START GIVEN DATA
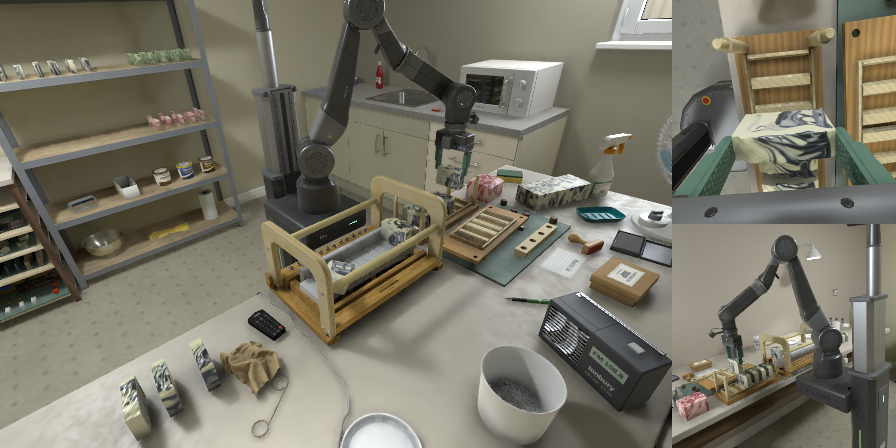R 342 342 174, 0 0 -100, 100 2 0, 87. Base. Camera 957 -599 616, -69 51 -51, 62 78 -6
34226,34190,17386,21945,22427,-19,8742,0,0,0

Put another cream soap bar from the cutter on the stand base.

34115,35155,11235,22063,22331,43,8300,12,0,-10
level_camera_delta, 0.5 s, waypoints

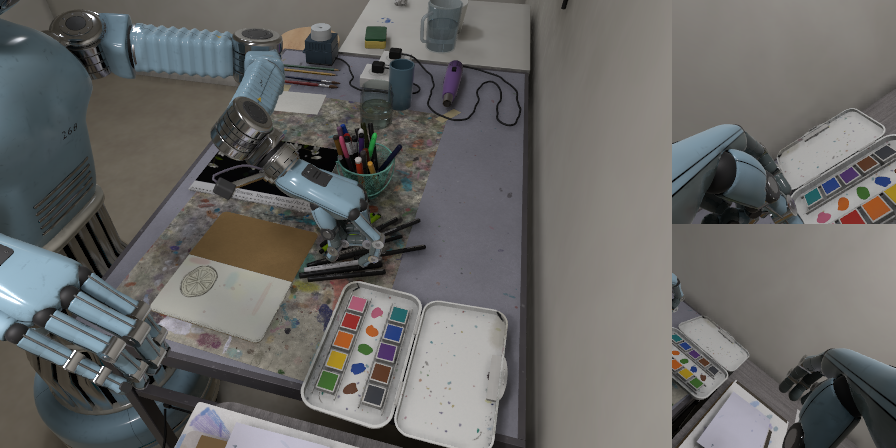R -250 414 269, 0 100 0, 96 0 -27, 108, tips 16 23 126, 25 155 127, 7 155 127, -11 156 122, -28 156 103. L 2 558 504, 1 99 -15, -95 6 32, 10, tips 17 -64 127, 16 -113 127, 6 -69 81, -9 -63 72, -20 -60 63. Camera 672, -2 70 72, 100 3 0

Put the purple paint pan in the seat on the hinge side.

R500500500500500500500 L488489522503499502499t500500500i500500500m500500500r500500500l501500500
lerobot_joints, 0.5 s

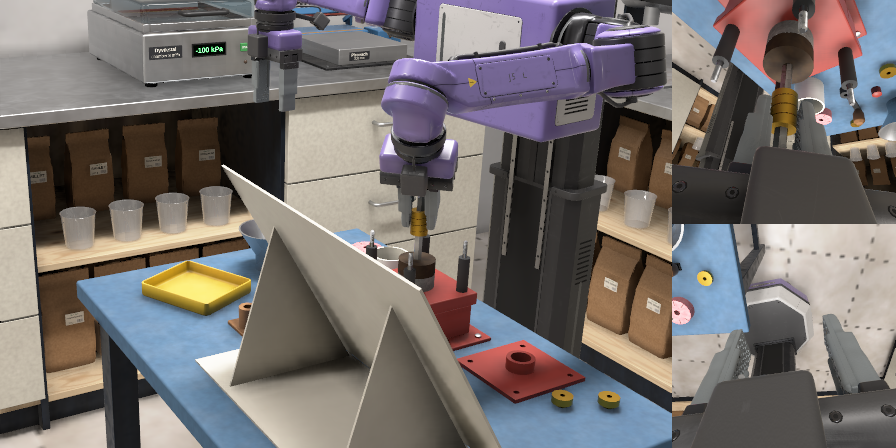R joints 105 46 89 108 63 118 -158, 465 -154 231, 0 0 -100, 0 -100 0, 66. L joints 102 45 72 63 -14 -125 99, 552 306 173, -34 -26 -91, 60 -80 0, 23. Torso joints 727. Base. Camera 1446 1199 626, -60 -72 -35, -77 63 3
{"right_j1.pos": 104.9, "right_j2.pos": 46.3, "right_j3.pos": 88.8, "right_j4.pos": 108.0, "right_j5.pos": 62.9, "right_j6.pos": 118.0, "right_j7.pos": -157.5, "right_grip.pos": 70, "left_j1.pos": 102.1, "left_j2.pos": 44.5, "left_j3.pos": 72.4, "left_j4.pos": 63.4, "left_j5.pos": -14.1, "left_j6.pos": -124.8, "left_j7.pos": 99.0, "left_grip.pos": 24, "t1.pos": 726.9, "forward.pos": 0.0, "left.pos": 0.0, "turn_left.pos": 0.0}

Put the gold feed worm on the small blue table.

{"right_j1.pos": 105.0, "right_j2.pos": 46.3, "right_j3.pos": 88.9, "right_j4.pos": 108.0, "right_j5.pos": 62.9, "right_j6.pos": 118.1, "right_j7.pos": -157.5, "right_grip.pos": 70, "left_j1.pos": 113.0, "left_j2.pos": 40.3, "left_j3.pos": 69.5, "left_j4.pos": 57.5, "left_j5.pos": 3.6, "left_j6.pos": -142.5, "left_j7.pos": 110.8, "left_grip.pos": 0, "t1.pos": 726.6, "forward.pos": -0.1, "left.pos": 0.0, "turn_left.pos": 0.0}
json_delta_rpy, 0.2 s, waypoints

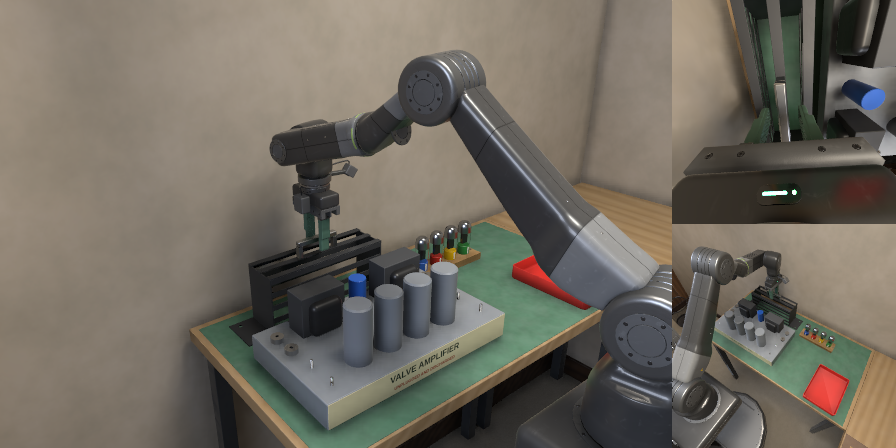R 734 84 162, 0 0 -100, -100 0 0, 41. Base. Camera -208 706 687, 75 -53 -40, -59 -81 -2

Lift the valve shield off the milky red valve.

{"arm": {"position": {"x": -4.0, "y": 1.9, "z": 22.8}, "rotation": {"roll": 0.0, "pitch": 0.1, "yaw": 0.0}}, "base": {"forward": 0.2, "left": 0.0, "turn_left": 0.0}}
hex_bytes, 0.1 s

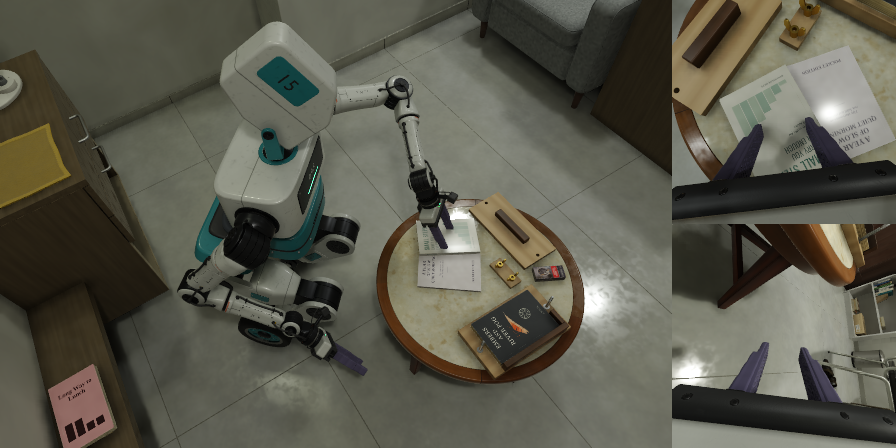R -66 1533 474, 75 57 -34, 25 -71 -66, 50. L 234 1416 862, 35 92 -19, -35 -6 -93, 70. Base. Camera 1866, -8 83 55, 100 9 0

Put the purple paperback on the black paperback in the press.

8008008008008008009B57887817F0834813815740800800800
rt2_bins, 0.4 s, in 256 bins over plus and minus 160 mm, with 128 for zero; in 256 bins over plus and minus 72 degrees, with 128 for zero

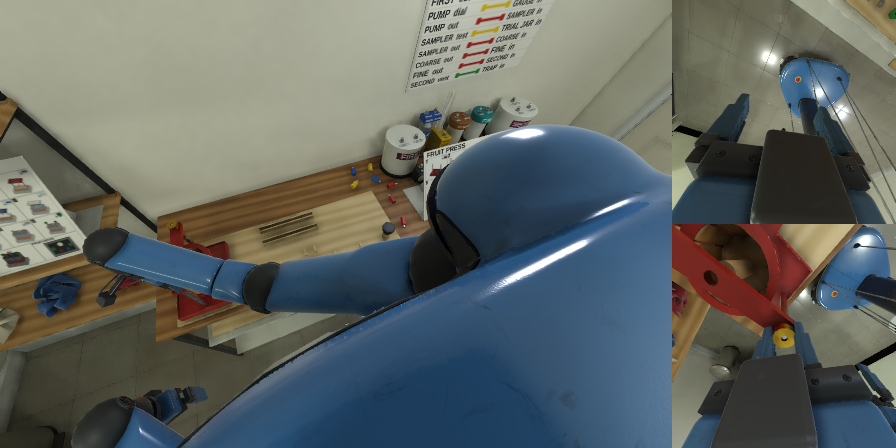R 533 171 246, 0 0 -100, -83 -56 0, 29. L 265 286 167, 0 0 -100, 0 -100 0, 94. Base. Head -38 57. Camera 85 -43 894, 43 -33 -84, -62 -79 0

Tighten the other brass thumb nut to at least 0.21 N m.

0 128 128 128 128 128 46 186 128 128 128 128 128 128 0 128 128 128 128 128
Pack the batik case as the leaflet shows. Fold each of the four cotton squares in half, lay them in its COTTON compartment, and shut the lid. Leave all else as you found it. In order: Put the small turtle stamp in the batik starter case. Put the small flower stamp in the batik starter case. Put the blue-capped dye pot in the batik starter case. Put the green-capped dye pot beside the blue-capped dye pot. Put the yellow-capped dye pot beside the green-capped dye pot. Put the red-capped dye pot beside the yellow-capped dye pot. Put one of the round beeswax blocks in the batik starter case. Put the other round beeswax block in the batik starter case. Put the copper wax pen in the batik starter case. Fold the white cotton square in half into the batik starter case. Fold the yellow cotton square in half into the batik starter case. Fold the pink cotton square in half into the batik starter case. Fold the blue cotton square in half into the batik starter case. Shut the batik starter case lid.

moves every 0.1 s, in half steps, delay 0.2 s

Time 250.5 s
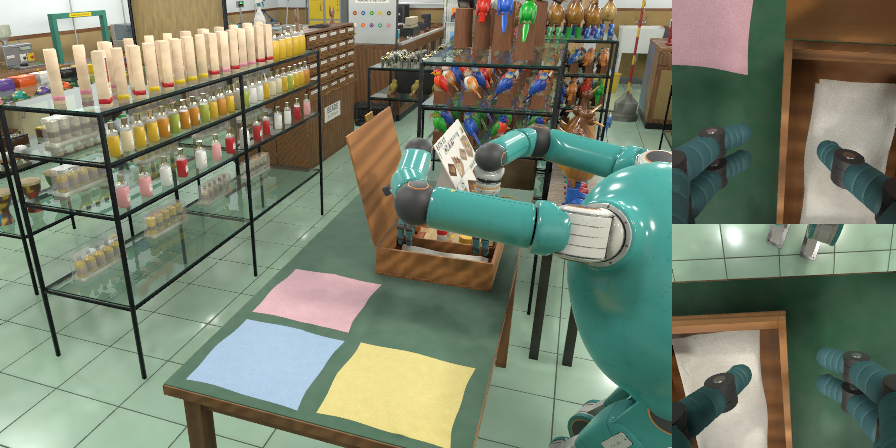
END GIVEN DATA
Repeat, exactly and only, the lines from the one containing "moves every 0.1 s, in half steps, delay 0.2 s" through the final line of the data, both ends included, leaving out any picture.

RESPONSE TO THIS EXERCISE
moves every 0.1 s, in half steps, delay 0.2 s

Time 250.5 s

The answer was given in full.